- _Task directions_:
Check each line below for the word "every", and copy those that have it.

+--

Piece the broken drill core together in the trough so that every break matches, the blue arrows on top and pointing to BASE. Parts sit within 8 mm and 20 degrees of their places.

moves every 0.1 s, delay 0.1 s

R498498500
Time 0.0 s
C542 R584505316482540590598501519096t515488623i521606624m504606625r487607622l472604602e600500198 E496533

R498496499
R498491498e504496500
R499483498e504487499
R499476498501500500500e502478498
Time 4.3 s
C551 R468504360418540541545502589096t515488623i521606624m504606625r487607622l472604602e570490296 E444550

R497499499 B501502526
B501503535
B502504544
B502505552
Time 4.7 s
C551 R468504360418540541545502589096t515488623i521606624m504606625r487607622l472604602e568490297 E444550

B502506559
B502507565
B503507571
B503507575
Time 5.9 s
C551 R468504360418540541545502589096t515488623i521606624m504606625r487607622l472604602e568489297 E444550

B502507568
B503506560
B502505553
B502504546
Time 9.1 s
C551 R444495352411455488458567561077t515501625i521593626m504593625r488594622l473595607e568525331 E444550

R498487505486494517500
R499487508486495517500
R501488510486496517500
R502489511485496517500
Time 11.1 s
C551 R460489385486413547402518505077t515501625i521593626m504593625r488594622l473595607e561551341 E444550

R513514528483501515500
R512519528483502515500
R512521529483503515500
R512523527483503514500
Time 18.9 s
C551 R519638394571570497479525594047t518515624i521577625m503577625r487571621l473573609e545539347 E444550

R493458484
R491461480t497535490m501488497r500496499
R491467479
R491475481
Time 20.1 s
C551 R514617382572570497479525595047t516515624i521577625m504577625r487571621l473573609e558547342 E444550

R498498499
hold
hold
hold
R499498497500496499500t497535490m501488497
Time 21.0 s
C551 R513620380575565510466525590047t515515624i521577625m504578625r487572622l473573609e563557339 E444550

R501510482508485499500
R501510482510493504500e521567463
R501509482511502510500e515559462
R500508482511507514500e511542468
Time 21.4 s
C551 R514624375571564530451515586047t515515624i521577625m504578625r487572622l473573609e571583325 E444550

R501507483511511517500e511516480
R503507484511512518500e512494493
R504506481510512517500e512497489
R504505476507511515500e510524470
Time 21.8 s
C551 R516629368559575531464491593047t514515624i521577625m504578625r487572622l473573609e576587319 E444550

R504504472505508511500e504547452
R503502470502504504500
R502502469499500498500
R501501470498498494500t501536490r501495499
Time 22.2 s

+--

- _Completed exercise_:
Piece the broken drill core together in the trough so that every break matches, the blue arrows on top and pointing to BASE. Parts sit within 8 mm and 20 degrees of their places.
moves every 0.1 s, delay 0.1 s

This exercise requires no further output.